Entsprechend zufrieden sind Fußgängervertreter und Radlobbyisten mit den Neuerungen, auch wenn sie ihnen noch nicht weit genug gehen. Und entsprechend zurückhaltend sind Autofahrer, obwohl auch sie die Vorteile in weiten Bereichen erkennen.
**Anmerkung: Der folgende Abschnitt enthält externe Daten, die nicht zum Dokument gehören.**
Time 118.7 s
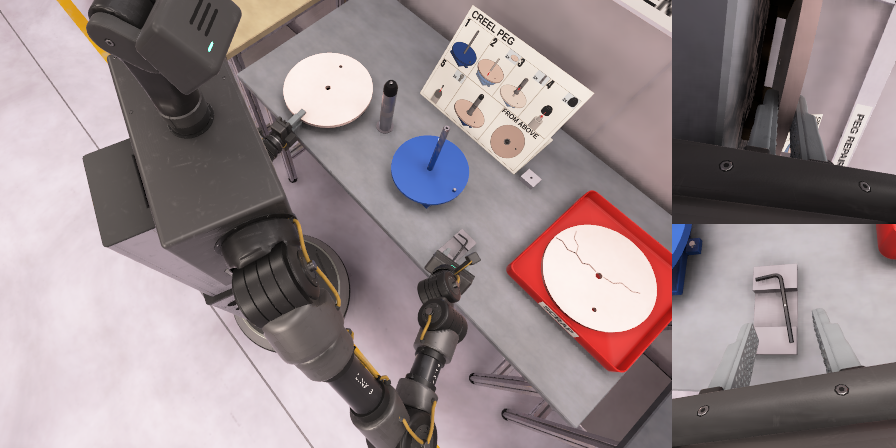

Ein Problem ist aber, dass mit jeder Novelle die StVO komplizierter wird und immer noch Raum für Konflikte bietet.

Grafik: der Standard

Fahrschulbetreiber

Die StVO wird immer komplizierter

Er würde aus dem Bauch heraus auch schon jetzt wissen, wie viele Fahrradfahrerinnen und -fahrer an der roten Ampel halten werden, bevor sie rechts abbiegen, ist Alexander Seger, Fahrschulbesitzer in Mödling, überzeugt. "Da, wo das schon leicht möglich war", meint er, seien Radler auch schon zuvor bei Rot rechts abgebogen. Jetzt habe man das halt legalisiert. Ein Problem bleibt aber.
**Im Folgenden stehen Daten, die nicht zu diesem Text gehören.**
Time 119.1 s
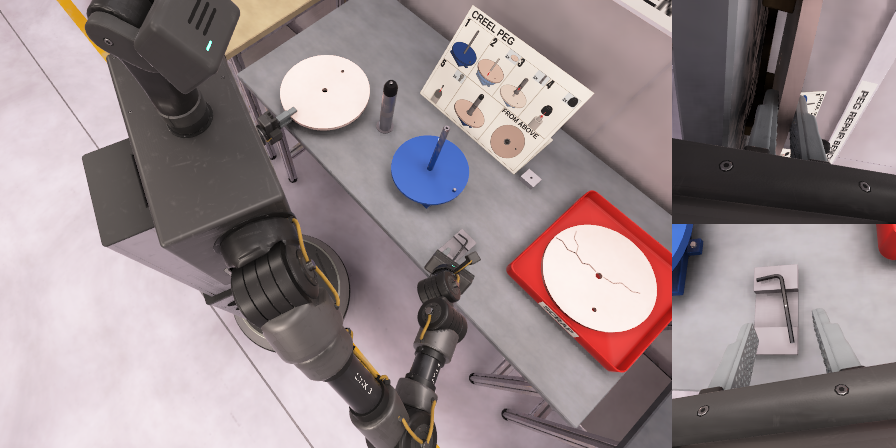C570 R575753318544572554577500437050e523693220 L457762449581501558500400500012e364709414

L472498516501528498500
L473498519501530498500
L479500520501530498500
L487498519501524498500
"Wenn irgendwas passiert, ist sowieso der Radfahrer schuld, weil man dann ja sieht, dass das Rechtsabbiegen eben nicht gefahrlos möglich war", erklärt Seger. Genau das ist aber Voraussetzung, um bei Rot rechts abbiegen zu dürfen.
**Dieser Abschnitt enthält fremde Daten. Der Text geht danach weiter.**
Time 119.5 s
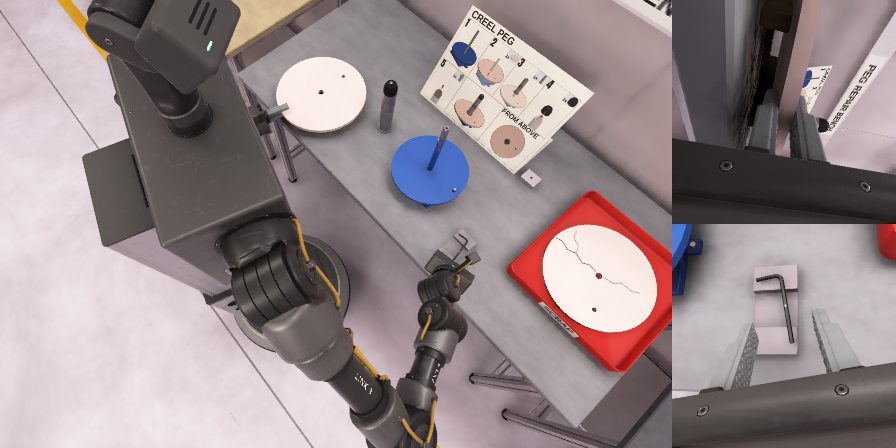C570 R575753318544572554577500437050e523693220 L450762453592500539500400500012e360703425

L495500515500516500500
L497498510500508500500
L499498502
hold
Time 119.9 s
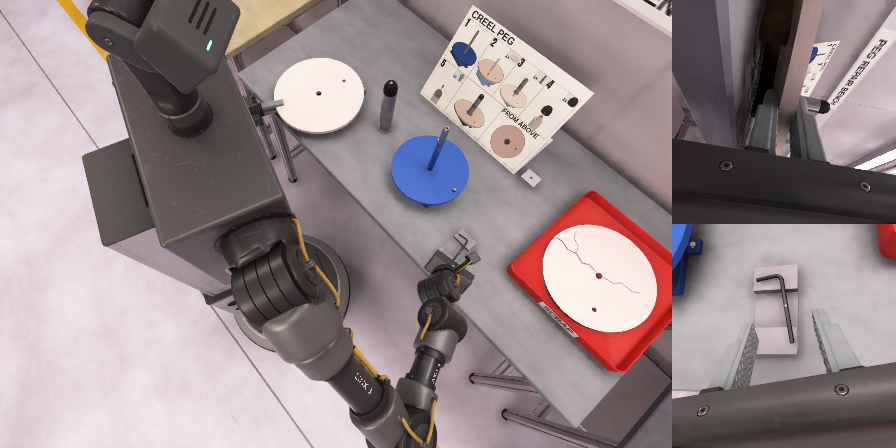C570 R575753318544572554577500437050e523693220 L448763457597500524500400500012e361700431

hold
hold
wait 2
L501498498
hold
"Die StVO darf man sich vorstellen wie ein Netz, das auffangen soll, bevor was schiefgeht. Ist wo ein Loch, das so groß ist, dass Menschen durchrutschen können, knüpft man das Netz enger – was aber auch bedeutet, dass mehr Löcher entstehen", erklärt Seger, warum die Verordnung immer komplizierter wird. Etwa dadurch, dass man die 1,5 Meter, die man beim Überholen eines Fahrrades einhalten muss, ja in der Praxis nicht wird messen können.

Fußgängervertreter

Freude über Zusatz auf Sackgassenschild

Ein winziger Zusatz auf einem Sackgassenschild ist für Dieter Schwab vom Verein Walk Space die gewichtigste gesetzliche Neuerung. Mit der Novelle wurde die Möglichkeit eingeführt, ein Fußgängerpiktogramm (bzw. auch ein Radpiktogramm) auf dem Verkehrsschild anzubringen: So wird angezeigt, dass man zwar mit dem Auto ansteht, zu Fuß aber sehr wohl weiterkommt. "Das klingt nicht spektakulär, ist aber unsere älteste Forderung", sagt Schwab. "Besonders für Nichtortskundige ist das wichtig. Es zeigt: Für mich Fußgänger geht es weiter."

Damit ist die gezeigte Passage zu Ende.